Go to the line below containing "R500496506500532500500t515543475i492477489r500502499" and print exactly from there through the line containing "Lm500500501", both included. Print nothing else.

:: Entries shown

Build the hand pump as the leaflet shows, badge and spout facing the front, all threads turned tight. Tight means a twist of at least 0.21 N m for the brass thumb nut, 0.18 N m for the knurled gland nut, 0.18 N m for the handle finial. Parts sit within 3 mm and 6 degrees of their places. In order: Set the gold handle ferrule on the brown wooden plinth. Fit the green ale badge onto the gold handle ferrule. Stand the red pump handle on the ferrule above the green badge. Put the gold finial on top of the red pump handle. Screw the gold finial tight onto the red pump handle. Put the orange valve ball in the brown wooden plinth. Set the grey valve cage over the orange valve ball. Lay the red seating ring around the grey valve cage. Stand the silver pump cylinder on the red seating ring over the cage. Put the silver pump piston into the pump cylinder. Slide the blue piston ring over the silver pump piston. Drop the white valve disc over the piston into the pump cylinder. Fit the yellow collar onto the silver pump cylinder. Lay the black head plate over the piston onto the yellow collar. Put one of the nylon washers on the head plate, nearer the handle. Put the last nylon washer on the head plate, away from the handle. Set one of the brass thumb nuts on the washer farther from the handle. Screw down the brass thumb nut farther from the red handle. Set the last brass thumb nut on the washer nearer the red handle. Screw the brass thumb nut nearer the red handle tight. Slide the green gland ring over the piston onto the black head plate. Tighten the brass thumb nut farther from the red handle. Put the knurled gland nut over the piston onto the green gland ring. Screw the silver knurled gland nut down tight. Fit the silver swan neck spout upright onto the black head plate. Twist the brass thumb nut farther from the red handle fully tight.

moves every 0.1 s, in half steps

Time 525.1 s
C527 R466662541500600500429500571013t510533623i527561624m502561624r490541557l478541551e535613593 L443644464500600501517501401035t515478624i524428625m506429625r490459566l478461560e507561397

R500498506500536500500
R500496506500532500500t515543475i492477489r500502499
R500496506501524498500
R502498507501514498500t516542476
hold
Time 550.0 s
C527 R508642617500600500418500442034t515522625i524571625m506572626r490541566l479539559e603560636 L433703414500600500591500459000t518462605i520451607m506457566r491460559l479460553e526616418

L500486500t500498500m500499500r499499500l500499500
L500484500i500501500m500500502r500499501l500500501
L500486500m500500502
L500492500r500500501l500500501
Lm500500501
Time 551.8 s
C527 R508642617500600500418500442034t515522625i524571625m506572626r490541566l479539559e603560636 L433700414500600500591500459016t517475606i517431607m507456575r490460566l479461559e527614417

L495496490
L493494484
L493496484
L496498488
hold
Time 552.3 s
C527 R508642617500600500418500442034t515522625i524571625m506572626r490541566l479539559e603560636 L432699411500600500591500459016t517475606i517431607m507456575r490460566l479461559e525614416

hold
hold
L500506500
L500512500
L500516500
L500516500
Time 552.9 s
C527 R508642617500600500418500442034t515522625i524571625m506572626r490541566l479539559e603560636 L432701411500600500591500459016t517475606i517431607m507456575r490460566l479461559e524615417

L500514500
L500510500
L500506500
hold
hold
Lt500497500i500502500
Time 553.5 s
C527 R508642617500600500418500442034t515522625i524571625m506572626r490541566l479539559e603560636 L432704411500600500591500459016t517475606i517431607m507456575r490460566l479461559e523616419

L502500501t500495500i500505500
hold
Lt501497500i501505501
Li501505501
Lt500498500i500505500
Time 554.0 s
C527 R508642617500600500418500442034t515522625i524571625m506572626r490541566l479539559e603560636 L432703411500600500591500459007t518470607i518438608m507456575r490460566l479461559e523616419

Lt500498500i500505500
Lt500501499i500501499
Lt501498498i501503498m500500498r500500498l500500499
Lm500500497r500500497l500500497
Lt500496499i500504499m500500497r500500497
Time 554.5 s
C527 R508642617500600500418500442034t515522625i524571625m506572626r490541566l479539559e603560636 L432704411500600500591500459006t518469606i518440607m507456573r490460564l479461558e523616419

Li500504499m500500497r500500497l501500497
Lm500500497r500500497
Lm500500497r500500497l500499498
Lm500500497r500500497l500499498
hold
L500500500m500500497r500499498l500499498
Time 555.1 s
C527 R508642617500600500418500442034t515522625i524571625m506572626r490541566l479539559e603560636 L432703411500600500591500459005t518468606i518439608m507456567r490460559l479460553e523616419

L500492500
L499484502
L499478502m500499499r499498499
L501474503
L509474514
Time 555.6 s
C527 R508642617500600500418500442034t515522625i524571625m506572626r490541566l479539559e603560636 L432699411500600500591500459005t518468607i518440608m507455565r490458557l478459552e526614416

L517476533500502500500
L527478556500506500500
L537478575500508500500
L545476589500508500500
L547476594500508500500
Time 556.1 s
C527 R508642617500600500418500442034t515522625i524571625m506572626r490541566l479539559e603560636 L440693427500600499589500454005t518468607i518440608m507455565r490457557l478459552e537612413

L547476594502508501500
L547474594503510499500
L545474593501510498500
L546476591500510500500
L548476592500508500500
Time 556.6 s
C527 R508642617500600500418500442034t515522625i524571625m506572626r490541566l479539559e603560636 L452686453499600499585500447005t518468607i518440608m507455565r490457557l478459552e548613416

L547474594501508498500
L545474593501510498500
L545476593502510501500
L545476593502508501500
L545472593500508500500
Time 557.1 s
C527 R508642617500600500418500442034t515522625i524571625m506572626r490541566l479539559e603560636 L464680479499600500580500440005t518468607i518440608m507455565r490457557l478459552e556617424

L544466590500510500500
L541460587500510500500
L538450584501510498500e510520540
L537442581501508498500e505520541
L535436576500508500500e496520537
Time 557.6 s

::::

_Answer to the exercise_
R500496506500532500500t515543475i492477489r500502499
R500496506501524498500
R502498507501514498500t516542476
hold
Time 550.0 s
C527 R508642617500600500418500442034t515522625i524571625m506572626r490541566l479539559e603560636 L433703414500600500591500459000t518462605i520451607m506457566r491460559l479460553e526616418

L500486500t500498500m500499500r499499500l500499500
L500484500i500501500m500500502r500499501l500500501
L500486500m500500502
L500492500r500500501l500500501
Lm500500501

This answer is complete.